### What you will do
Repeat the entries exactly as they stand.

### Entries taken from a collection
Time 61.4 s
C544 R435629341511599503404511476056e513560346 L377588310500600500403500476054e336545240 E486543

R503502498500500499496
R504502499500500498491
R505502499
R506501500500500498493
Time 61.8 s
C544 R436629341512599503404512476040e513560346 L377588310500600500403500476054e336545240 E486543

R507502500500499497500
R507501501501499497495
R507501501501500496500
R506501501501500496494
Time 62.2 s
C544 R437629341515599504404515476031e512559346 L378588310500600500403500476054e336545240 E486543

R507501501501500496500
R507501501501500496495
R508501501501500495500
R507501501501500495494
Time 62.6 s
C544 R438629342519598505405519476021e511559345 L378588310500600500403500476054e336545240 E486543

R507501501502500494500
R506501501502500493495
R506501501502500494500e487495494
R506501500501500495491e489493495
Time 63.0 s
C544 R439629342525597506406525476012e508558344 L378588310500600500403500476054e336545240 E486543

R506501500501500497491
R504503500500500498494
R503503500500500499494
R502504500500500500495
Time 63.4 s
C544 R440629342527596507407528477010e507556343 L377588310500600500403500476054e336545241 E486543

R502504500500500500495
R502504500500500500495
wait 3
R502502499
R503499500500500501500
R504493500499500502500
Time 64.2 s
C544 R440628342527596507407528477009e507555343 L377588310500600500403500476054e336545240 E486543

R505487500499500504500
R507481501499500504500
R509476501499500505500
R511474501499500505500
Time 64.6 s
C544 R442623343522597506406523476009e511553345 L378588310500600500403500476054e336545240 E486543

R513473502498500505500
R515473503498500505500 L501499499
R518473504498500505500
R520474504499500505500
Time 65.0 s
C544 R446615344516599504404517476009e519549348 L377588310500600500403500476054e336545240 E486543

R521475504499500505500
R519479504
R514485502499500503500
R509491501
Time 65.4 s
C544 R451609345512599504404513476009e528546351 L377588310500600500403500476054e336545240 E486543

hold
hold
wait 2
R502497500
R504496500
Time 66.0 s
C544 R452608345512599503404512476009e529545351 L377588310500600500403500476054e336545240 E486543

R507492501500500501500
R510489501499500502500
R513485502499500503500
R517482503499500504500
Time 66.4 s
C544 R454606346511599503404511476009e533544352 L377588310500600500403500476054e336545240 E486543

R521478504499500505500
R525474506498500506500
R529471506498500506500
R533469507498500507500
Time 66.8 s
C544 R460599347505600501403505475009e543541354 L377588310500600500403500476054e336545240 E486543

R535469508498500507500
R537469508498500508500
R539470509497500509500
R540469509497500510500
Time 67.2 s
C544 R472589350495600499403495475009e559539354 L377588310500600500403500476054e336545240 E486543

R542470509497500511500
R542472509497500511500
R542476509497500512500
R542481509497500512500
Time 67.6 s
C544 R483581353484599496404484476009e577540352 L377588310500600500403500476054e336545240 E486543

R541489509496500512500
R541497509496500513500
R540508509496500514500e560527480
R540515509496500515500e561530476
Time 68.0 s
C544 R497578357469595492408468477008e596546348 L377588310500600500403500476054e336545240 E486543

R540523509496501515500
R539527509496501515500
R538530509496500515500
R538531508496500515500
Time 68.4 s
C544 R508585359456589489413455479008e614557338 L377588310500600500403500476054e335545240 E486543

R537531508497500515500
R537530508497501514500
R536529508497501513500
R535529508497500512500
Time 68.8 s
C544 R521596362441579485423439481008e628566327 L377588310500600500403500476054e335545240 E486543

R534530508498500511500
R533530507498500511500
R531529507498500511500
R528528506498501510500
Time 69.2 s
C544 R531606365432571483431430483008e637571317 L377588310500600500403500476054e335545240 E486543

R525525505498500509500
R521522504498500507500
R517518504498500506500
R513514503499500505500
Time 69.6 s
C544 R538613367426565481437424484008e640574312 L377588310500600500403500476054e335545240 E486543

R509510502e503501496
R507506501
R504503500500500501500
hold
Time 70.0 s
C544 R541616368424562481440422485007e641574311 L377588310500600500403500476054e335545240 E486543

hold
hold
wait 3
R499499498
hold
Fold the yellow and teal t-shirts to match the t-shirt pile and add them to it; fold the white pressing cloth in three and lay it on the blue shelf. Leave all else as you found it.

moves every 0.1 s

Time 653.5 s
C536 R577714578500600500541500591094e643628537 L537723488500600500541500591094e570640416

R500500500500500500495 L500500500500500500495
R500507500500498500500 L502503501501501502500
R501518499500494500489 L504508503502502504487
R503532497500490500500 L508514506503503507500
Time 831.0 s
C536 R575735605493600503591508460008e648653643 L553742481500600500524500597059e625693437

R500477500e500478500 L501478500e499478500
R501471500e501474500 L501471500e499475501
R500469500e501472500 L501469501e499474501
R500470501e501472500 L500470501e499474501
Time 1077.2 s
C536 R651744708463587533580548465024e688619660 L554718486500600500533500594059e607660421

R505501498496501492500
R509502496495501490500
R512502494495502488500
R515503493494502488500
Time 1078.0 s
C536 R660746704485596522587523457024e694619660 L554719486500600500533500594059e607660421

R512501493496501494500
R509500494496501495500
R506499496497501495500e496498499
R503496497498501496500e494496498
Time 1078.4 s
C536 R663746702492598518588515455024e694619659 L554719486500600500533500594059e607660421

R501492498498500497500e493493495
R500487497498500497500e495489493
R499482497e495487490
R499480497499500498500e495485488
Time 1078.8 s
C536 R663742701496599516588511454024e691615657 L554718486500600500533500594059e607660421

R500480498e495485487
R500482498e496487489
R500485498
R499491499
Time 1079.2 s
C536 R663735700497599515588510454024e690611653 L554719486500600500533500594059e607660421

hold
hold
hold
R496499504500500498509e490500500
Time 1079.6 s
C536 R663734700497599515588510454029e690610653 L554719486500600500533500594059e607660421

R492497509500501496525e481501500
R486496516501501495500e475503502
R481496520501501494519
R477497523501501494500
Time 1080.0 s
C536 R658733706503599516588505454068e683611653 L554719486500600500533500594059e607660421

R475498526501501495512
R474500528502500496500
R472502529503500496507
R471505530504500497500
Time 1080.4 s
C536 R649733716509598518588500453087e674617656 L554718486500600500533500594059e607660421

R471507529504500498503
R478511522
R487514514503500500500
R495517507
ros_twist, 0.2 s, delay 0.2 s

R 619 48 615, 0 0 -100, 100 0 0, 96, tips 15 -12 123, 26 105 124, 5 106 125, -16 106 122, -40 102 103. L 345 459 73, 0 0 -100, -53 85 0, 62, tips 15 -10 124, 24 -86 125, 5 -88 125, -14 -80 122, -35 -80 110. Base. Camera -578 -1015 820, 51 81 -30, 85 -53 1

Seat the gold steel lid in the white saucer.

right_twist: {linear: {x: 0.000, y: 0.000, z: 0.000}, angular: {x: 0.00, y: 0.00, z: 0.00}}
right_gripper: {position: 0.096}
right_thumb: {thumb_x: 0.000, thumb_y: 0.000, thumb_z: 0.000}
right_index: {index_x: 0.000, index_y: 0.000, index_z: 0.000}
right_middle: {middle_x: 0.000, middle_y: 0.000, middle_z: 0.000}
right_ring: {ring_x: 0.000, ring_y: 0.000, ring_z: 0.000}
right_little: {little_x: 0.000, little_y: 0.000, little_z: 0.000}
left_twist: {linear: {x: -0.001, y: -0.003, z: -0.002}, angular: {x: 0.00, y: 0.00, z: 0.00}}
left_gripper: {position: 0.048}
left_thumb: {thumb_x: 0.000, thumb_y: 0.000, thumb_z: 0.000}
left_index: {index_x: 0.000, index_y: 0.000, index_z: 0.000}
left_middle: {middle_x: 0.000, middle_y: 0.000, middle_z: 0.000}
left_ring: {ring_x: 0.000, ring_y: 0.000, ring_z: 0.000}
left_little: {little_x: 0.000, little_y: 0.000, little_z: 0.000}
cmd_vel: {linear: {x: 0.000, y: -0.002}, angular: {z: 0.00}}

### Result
Time 61.4 s
C544 R435629341511599503404511476056e513560346 L377588310500600500403500476054e336545240 E486543

R503502498500500499496
R504502499500500498491
R505502499
R506501500500500498493
Time 61.8 s
C544 R436629341512599503404512476040e513560346 L377588310500600500403500476054e336545240 E486543

R507502500500499497500
R507501501501499497495
R507501501501500496500
R506501501501500496494
Time 62.2 s
C544 R437629341515599504404515476031e512559346 L378588310500600500403500476054e336545240 E486543

R507501501501500496500
R507501501501500496495
R508501501501500495500
R507501501501500495494
Time 62.6 s
C544 R438629342519598505405519476021e511559345 L378588310500600500403500476054e336545240 E486543

R507501501502500494500
R506501501502500493495
R506501501502500494500e487495494
R506501500501500495491e489493495
Time 63.0 s
C544 R439629342525597506406525476012e508558344 L378588310500600500403500476054e336545240 E486543

R506501500501500497491
R504503500500500498494
R503503500500500499494
R502504500500500500495
Time 63.4 s
C544 R440629342527596507407528477010e507556343 L377588310500600500403500476054e336545241 E486543

R502504500500500500495
R502504500500500500495
wait 3
R502502499
R503499500500500501500
R504493500499500502500
Time 64.2 s
C544 R440628342527596507407528477009e507555343 L377588310500600500403500476054e336545240 E486543

R505487500499500504500
R507481501499500504500
R509476501499500505500
R511474501499500505500
Time 64.6 s
C544 R442623343522597506406523476009e511553345 L378588310500600500403500476054e336545240 E486543

R513473502498500505500
R515473503498500505500 L501499499
R518473504498500505500
R520474504499500505500
Time 65.0 s
C544 R446615344516599504404517476009e519549348 L377588310500600500403500476054e336545240 E486543

R521475504499500505500
R519479504
R514485502499500503500
R509491501
Time 65.4 s
C544 R451609345512599504404513476009e528546351 L377588310500600500403500476054e336545240 E486543

hold
hold
wait 2
R502497500
R504496500
Time 66.0 s
C544 R452608345512599503404512476009e529545351 L377588310500600500403500476054e336545240 E486543

R507492501500500501500
R510489501499500502500
R513485502499500503500
R517482503499500504500
Time 66.4 s
C544 R454606346511599503404511476009e533544352 L377588310500600500403500476054e336545240 E486543

R521478504499500505500
R525474506498500506500
R529471506498500506500
R533469507498500507500
Time 66.8 s
C544 R460599347505600501403505475009e543541354 L377588310500600500403500476054e336545240 E486543

R535469508498500507500
R537469508498500508500
R539470509497500509500
R540469509497500510500
Time 67.2 s
C544 R472589350495600499403495475009e559539354 L377588310500600500403500476054e336545240 E486543

R542470509497500511500
R542472509497500511500
R542476509497500512500
R542481509497500512500
Time 67.6 s
C544 R483581353484599496404484476009e577540352 L377588310500600500403500476054e336545240 E486543

R541489509496500512500
R541497509496500513500
R540508509496500514500e560527480
R540515509496500515500e561530476
Time 68.0 s
C544 R497578357469595492408468477008e596546348 L377588310500600500403500476054e336545240 E486543

R540523509496501515500
R539527509496501515500
R538530509496500515500
R538531508496500515500
Time 68.4 s
C544 R508585359456589489413455479008e614557338 L377588310500600500403500476054e335545240 E486543

R537531508497500515500
R537530508497501514500
R536529508497501513500
R535529508497500512500
Time 68.8 s
C544 R521596362441579485423439481008e628566327 L377588310500600500403500476054e335545240 E486543

R534530508498500511500
R533530507498500511500
R531529507498500511500
R528528506498501510500
Time 69.2 s
C544 R531606365432571483431430483008e637571317 L377588310500600500403500476054e335545240 E486543

R525525505498500509500
R521522504498500507500
R517518504498500506500
R513514503499500505500
Time 69.6 s
C544 R538613367426565481437424484008e640574312 L377588310500600500403500476054e335545240 E486543

R509510502e503501496
R507506501
R504503500500500501500
hold
Time 70.0 s
C544 R541616368424562481440422485007e641574311 L377588310500600500403500476054e335545240 E486543

hold
hold
wait 3
R499499498
hold
Fold the yellow and teal t-shirts to match the t-shirt pile and add them to it; fold the white pressing cloth in three and lay it on the blue shelf. Leave all else as you found it.

moves every 0.1 s

Time 653.5 s
C536 R577714578500600500541500591094e643628537 L537723488500600500541500591094e570640416

R500500500500500500495 L500500500500500500495
R500507500500498500500 L502503501501501502500
R501518499500494500489 L504508503502502504487
R503532497500490500500 L508514506503503507500
Time 831.0 s
C536 R575735605493600503591508460008e648653643 L553742481500600500524500597059e625693437

R500477500e500478500 L501478500e499478500
R501471500e501474500 L501471500e499475501
R500469500e501472500 L501469501e499474501
R500470501e501472500 L500470501e499474501
Time 1077.2 s
C536 R651744708463587533580548465024e688619660 L554718486500600500533500594059e607660421

R505501498496501492500
R509502496495501490500
R512502494495502488500
R515503493494502488500
Time 1078.0 s
C536 R660746704485596522587523457024e694619660 L554719486500600500533500594059e607660421

R512501493496501494500
R509500494496501495500
R506499496497501495500e496498499
R503496497498501496500e494496498
Time 1078.4 s
C536 R663746702492598518588515455024e694619659 L554719486500600500533500594059e607660421

R501492498498500497500e493493495
R500487497498500497500e495489493
R499482497e495487490
R499480497499500498500e495485488
Time 1078.8 s
C536 R663742701496599516588511454024e691615657 L554718486500600500533500594059e607660421

R500480498e495485487
R500482498e496487489
R500485498
R499491499
Time 1079.2 s
C536 R663735700497599515588510454024e690611653 L554719486500600500533500594059e607660421

hold
hold
hold
R496499504500500498509e490500500
Time 1079.6 s
C536 R663734700497599515588510454029e690610653 L554719486500600500533500594059e607660421

R492497509500501496525e481501500
R486496516501501495500e475503502
R481496520501501494519
R477497523501501494500
Time 1080.0 s
C536 R658733706503599516588505454068e683611653 L554719486500600500533500594059e607660421

R475498526501501495512
R474500528502500496500
R472502529503500496507
R471505530504500497500
Time 1080.4 s
C536 R649733716509598518588500453087e674617656 L554718486500600500533500594059e607660421

R471507529504500498503
R478511522
R487514514503500500500
R495517507
ros_twist, 0.2 s, delay 0.2 s

R 619 48 615, 0 0 -100, 100 0 0, 96, tips 15 -12 123, 26 105 124, 5 106 125, -16 106 122, -40 102 103. L 345 459 73, 0 0 -100, -53 85 0, 62, tips 15 -10 124, 24 -86 125, 5 -88 125, -14 -80 122, -35 -80 110. Base. Camera -578 -1015 820, 51 81 -30, 85 -53 1

Seat the gold steel lid in the white saucer.

right_twist: {linear: {x: 0.000, y: 0.000, z: 0.000}, angular: {x: 0.00, y: 0.00, z: 0.00}}
right_gripper: {position: 0.096}
right_thumb: {thumb_x: 0.000, thumb_y: 0.000, thumb_z: 0.000}
right_index: {index_x: 0.000, index_y: 0.000, index_z: 0.000}
right_middle: {middle_x: 0.000, middle_y: 0.000, middle_z: 0.000}
right_ring: {ring_x: 0.000, ring_y: 0.000, ring_z: 0.000}
right_little: {little_x: 0.000, little_y: 0.000, little_z: 0.000}
left_twist: {linear: {x: -0.001, y: -0.003, z: -0.002}, angular: {x: 0.00, y: 0.00, z: 0.00}}
left_gripper: {position: 0.048}
left_thumb: {thumb_x: 0.000, thumb_y: 0.000, thumb_z: 0.000}
left_index: {index_x: 0.000, index_y: 0.000, index_z: 0.000}
left_middle: {middle_x: 0.000, middle_y: 0.000, middle_z: 0.000}
left_ring: {ring_x: 0.000, ring_y: 0.000, ring_z: 0.000}
left_little: {little_x: 0.000, little_y: 0.000, little_z: 0.000}
cmd_vel: {linear: {x: 0.000, y: -0.002}, angular: {z: 0.00}}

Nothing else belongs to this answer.